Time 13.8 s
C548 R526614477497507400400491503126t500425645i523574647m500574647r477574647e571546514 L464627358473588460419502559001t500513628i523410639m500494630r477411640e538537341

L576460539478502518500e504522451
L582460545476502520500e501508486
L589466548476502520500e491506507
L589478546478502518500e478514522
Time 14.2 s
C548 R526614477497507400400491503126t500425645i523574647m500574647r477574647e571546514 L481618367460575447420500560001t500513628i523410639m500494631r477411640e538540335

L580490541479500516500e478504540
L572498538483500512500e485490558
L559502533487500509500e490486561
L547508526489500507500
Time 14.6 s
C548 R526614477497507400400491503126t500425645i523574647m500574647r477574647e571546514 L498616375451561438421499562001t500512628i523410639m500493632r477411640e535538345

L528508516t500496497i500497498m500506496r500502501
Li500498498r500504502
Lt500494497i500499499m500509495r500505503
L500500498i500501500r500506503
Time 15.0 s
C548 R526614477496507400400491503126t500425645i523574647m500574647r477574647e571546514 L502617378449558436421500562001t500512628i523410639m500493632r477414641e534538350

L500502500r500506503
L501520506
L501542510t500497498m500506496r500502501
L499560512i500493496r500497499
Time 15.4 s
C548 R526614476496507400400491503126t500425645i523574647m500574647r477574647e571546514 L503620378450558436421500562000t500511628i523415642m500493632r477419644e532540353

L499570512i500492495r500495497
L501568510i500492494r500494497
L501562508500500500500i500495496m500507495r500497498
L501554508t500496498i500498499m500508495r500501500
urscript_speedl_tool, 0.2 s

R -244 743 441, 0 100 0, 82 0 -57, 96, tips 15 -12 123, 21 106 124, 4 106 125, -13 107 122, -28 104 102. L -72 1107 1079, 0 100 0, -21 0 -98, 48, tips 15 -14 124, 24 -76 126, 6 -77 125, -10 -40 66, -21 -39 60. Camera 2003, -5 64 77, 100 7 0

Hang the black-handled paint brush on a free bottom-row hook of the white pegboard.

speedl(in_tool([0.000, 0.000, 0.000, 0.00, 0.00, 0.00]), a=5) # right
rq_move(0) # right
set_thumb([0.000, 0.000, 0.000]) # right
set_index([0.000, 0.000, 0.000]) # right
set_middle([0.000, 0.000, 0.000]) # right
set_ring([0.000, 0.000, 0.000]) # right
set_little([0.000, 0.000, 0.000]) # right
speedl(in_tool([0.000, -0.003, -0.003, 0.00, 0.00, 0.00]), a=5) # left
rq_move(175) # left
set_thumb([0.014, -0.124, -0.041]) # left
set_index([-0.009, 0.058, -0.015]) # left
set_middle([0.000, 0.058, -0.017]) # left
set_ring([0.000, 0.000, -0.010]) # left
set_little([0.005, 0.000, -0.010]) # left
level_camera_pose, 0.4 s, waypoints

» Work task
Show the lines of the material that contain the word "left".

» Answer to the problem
speedl(in_tool([0.000, -0.003, -0.003, 0.00, 0.00, 0.00]), a=5) # left
rq_move(175) # left
set_thumb([0.014, -0.124, -0.041]) # left
set_index([-0.009, 0.058, -0.015]) # left
set_middle([0.000, 0.058, -0.017]) # left
set_ring([0.000, 0.000, -0.010]) # left
set_little([0.005, 0.000, -0.010]) # left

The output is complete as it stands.